Eleven on Top (Stephanie Plum 11)
I hit the door locks and automatic windows, put the car into reverse, and screeched out of the driveway into the road. I changed gears and roared away, gagging on the odor of wet barbecued car. He was right, of course. The car was a death trap, and I was being stubborn. Problem was, I couldn't help myself.
Morelli brought out the stubborn in me.
Kan Klean was a small mom-and-pop dry cleaners that had been operating in the Burg for as long as I can remember. The Macaroni family owned Kan Klean.
Mama Macaroni, Mario Macaroni, and Gina Macaroni were the principals, and a bunch of miscellaneous Macaronis helped out when needed.
Mama Macaroni was a contemporary of Grandma Bella and Grandma Mazur. Mama Macaroni's fierce raptor eyes took the world in under drooping folds of parchment-thin skin. Her shrunken body, wrapped in layers of black, curved over her cane and conjured up images of mummified larvae. She had a boulder of a mole set into the roadmap of her face somewhere in the vicinity of Atlanta. Three hairs grew out of the mole. The mole was horrifying and compelling. It was the dermatological equivalent of a seven-car crash with blood and guts spread all over the highway.
I'd never been to Kan Klean that Mama Macaroni wasn't sitting on a stool behind the counter. Mama nodded to customers but seldom spoke. Mama only spoke when there was a problem. Mama Macaroni was the problem solver. Her son Mario supervised the day-to-day operation. Her daughter-in-law, Gina, kept the books and ran day care for the hordes of grandchildren produced by her four daughters and two sons.

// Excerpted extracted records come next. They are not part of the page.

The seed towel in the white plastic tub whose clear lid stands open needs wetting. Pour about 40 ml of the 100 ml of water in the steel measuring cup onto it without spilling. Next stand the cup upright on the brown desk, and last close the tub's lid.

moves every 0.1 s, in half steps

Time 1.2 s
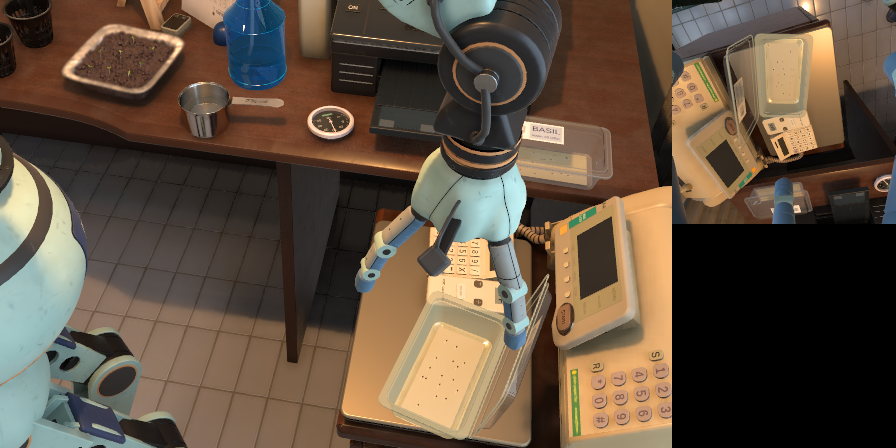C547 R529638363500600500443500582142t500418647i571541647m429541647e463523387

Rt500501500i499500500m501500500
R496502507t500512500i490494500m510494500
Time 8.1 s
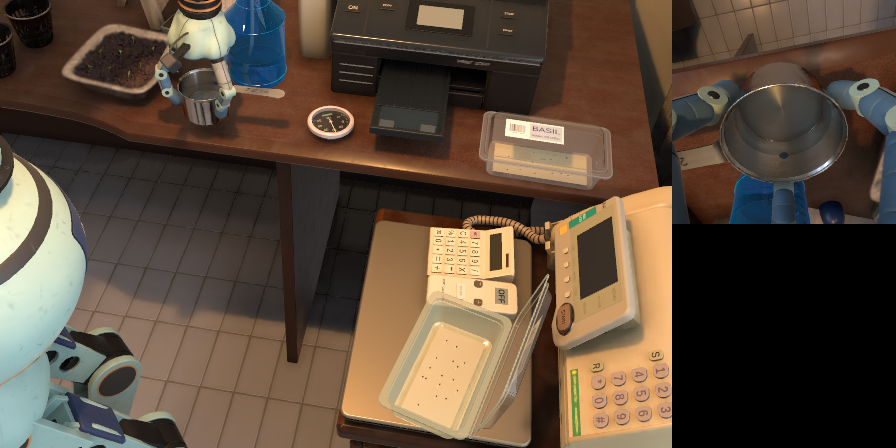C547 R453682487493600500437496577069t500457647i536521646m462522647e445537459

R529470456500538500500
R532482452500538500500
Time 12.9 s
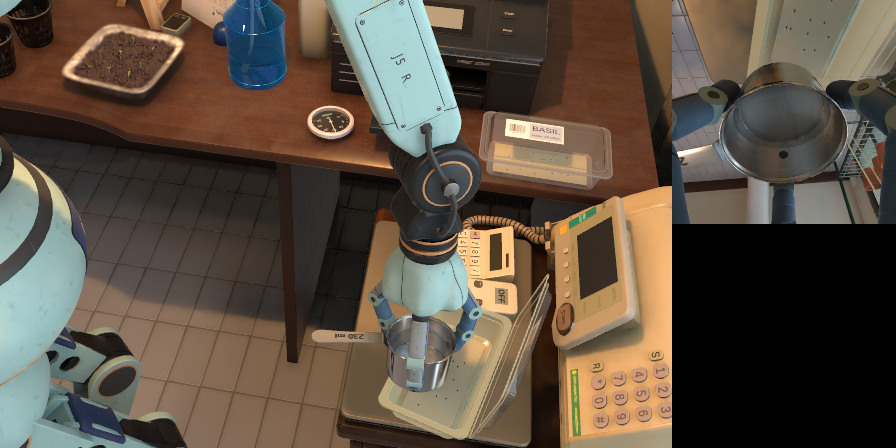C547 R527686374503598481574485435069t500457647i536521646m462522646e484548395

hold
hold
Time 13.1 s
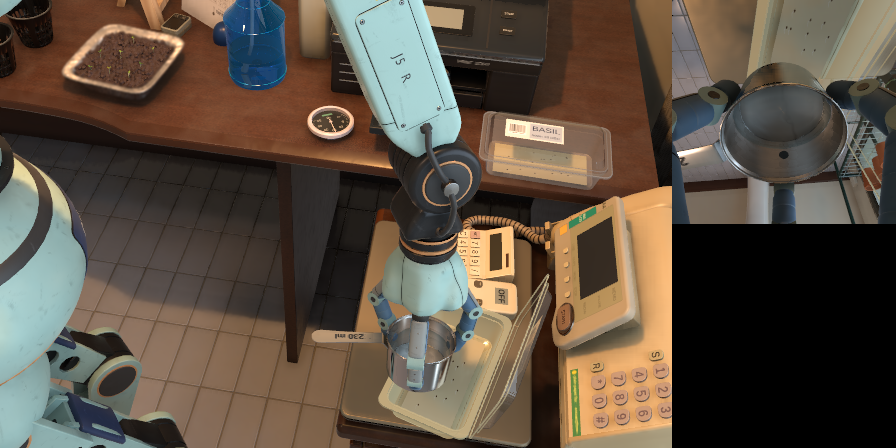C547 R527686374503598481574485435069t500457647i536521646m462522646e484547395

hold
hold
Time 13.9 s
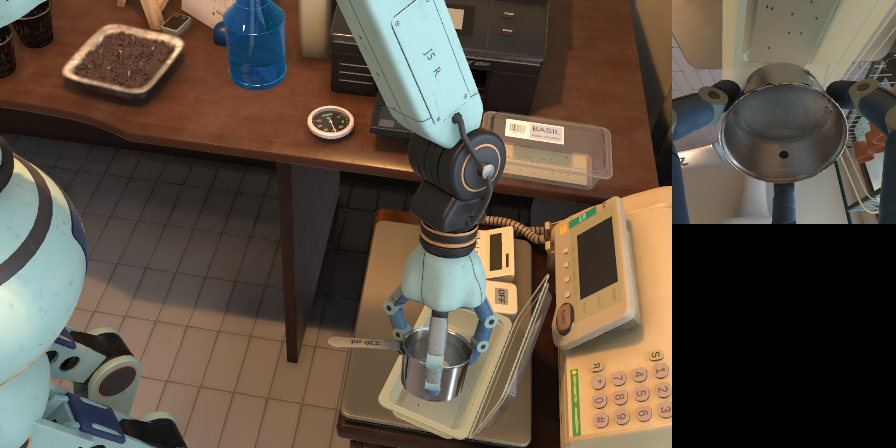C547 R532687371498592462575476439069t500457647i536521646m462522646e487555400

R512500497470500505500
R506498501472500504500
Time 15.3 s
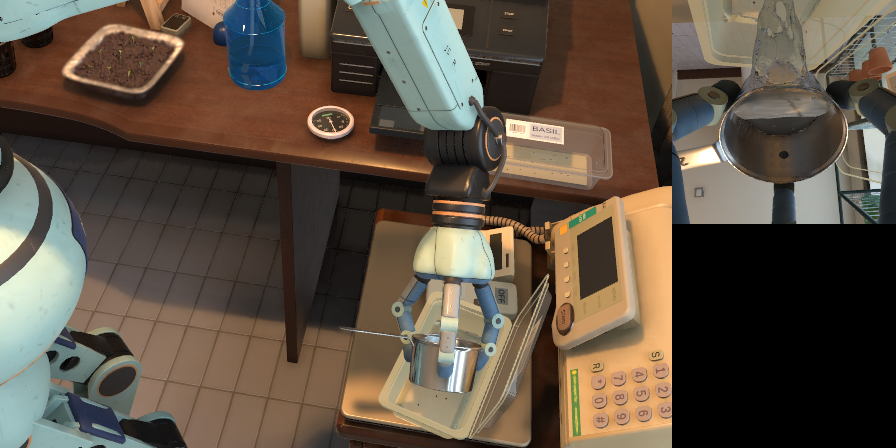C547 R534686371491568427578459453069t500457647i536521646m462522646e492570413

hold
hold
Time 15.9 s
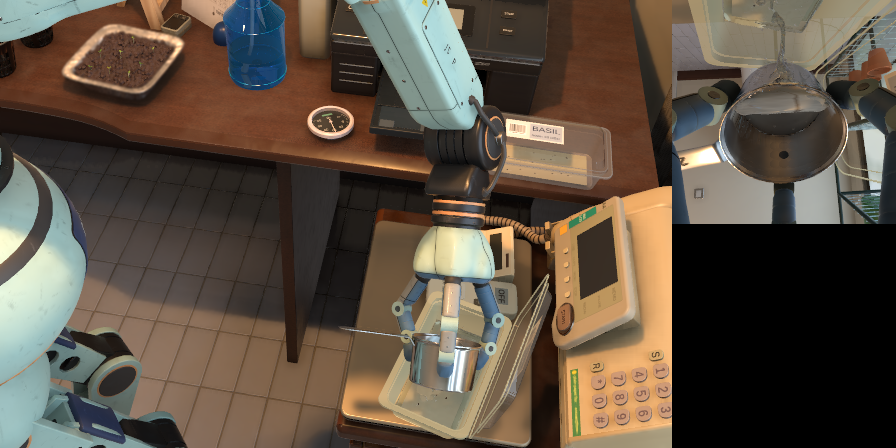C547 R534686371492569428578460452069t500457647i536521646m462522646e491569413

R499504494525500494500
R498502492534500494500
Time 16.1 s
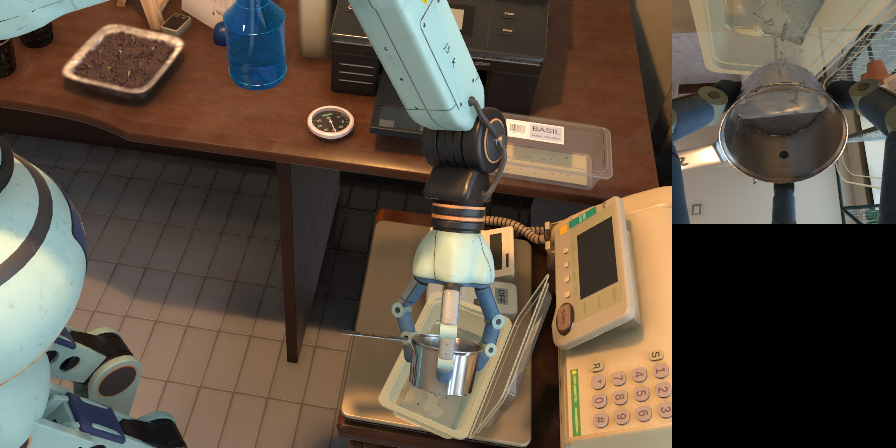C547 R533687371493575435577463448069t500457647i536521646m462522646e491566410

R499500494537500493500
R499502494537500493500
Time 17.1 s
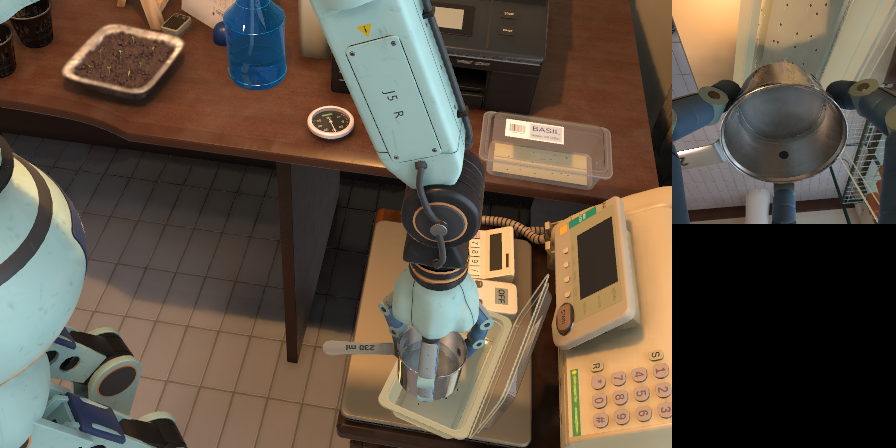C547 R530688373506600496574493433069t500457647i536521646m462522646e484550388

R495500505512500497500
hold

“It's not difficult,” Gina said to me. “You'll be working the register. You take the clothes from the customer and you do a count. Then you fill out the order form and give a copy to the customer. You put a copy in the bag with the clothes and you put the third copy in the box by the register. Then you put the bag in one of the rolling bins. One bin is laundry and one bin is dry cleaning. That's the way we do it. When a customer comes in to pick up his cleaned clothes you search for the clothes by the number on the top of his receipt. Make sure you always take a count so the customer gets all his clothes.”
Mama Macaroni mumbled something in Italian and slid her dentures around in her mouth.
“Mama says you should be careful. She says she's keeping her eye on you,” Gina said.
I smiled at Mama Macaroni and gave her a thumbs-up. Mama Macaroni responded with a death glare.
“When you have time between customers you can tag the clothes,” Gina said.
“Every single garment must get tagged. We have a machine that you use, and you have to make sure that the number on the tag is the same as the number on the customer's receipt.”
By noon I'd completely lost the use of my right thumb from using the tagging machine.
“You got to go faster,” Mama Macaroni said to me from her stool. “I see you slow down. You think we pay for nothing?”
A man hurried through the front door and approached the counter. He was mid-forties and dressed in a suit and tie. “I picked my dry cleaning up yesterday,” he said, “and all the buttons are broken off my shirt.”
Mama Macaroni got off her stool and caned her way to the counter. “What?” she said.
“The buttons are broken.”
She shook her head. “I no understand.”
He showed her the shirt. “The buttons are all broken.”
“Yes,” Mama Macaroni said.
“You broke them.”
“No,” Mama said. “Impossible.”
“The buttons were fine when I brought the shirt in. I picked the shirt up and the buttons were all broken.”
“I no understand.”
“What don't you understand?”
“English. My English no good.”
The man looked at me. “Do you speak English?”
“What?” I said.
The man whipped the shirt off the counter and left the store.
“Maybe you not so slow,” Mama Macaroni said to me. “But don't get any ideas about taking it easy. We don't pay you good money to stand around doing nothing.”